As opposed to what's in this repo, I realized that this version of the function is required to avoid the core reset: (same change for Task B as well)

// Task A (high priority)
void doTaskA(void *parameters) {
  // Loop forever
  while (1) {
    // Take mutex 1
    if (xSemaphoreTake(mutex_1, mutex_timeout) == pdTRUE) {
      // Say we took mutex 1 and wait (to force deadlock)
      Serial.println("Task A took mutex 1");
      vTaskDelay(1 / portTICK_PERIOD_MS);

      // Take mutex 2
      if (xSemaphoreTake(mutex_2, mutex_timeout) == pdTRUE) {
        // Say we took mutex 2
        Serial.println("Task A took mutex 2");

        // Critical section protected by 2 mutexes
        Serial.println("Task A doing some work");
        vTaskDelay(500 / portTICK_PERIOD_MS);

        // Give back mutex
        xSemaphoreGive(mutex_2);
      } else {
        Serial.println("Task A timed out waiting for mutex 2");
      }

      // Give back mutex
      xSemaphoreGive(mutex_1);
    } else {
      Serial.println("Task A timed out waiting for mutex 1");
    }

    // Wait to let the other task execute
    Serial.println("Task A going to sleep");
    vTaskDelay(500 / portTICK_PERIOD_MS);
  }
}

I can submit a PR to fix this if you're interested? Love your work here, Shawn!

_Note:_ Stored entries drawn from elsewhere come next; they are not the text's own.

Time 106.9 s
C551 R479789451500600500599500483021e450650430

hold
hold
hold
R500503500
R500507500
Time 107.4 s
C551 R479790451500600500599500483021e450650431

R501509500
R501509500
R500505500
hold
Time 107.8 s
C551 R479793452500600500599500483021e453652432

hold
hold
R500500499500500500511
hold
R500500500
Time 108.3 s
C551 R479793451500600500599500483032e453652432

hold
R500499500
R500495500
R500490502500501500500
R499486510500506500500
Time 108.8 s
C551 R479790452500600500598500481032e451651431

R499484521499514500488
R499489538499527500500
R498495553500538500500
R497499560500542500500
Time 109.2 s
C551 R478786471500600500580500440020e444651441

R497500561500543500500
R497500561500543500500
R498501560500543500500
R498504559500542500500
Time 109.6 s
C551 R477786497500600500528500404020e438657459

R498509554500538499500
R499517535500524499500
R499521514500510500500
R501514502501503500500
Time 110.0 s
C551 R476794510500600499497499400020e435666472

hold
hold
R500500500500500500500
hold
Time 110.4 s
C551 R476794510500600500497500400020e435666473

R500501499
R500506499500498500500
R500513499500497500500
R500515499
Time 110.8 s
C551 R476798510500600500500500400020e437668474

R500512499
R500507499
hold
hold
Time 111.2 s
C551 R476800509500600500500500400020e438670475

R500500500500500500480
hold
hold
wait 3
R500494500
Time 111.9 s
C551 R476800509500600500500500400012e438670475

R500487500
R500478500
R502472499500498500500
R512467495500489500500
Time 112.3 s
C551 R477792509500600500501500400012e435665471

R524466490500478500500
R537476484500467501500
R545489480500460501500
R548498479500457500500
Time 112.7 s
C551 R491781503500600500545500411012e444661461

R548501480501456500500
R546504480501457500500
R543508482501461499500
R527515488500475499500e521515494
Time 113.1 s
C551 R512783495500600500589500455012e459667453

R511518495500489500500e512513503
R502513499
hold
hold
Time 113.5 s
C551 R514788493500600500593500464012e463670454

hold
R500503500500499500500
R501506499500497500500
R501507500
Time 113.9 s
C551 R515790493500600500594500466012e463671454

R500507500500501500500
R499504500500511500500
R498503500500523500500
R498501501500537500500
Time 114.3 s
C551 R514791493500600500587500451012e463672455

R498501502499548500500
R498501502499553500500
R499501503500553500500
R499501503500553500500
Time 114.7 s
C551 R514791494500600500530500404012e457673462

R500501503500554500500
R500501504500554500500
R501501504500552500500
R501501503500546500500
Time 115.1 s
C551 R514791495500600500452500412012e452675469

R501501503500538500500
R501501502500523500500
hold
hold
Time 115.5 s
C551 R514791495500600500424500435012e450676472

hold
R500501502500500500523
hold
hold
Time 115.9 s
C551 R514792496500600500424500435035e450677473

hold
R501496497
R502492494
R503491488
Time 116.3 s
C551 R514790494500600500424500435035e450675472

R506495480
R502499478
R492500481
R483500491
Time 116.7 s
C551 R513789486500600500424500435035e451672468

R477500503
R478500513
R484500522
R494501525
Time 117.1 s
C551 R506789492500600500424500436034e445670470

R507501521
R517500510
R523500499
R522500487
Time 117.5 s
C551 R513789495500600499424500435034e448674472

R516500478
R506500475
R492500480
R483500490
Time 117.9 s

ShawnHymel commented 3 years ago

Apologies for the super long delay. I'm just now getting a chance to go through emails and GitHub issues.

Thank you for the fix! I'd like to keep the demos used in the video exactly as they appear in the video (if possible). I don't remember running into the reset issue on my ESP32 in the deadlock timeout demo. Do you have any idea why it was happening for you?

neilbalch commented 3 years ago

Honestly, I can't say I remember as of now 🤦. Looking back at it now, I'm pretty sure the only change I ended up making from your stock solution was to move the mutex_n give instructions inside the if statements.

I don't have the time to try and re-run through my debugging steps right now, but I think this still makes sense from a theoretical perspective. Looking at the serial output and original code, Task A attempts to give mutex_2 immediately after Task A timed out waiting for mutex 2. Unless I misunderstand the usage of a mutex, this should be an invalid (and not desired) operation. (the mutex should only be given back when the task was actually able to take it successfully)

Although, I may very well be missing something important here. For reference, my version of the tutorial is in my repository here: github.com/neilbalch/ESP32-FreeRTOS-Tutorial

ShawnHymel commented 3 years ago

Interesting! I thought that in FreeRTOS, if you "gave" a mutex that had not been taken, nothing would happen. That's the behavior I saw in my example, but it looks like you're seeing resets.

From what I can tell, your resets are happening because of a stack overflow (Task A is filling up the allocated stack to the point the canary watchpoint is tripped). Does the reset happen right away, or does it take some time to occur when you run the program? Did you change anything else other than moving the xSemaphoreGive() calls to inside the if statements?

neilbalch commented 3 years ago

If I remember correctly, and based on the serial output I provided in the original issue text, the resets started occurring immediately after an MCU reset/program cycle. I can't remember how or why, but I thought I originally attributed that reset exception message to the task being in a permanently blocked state as it waited for the mutex to be "given," but your explanation now seems more proper.

As for a list of changes, I believe the only thing I did was move the mutex give instructions. The full code I used is in my repo here.

wanggaoteng commented 2 months ago

I also have the same problem, my board is esp32-s3. Thank you for providing the correct code.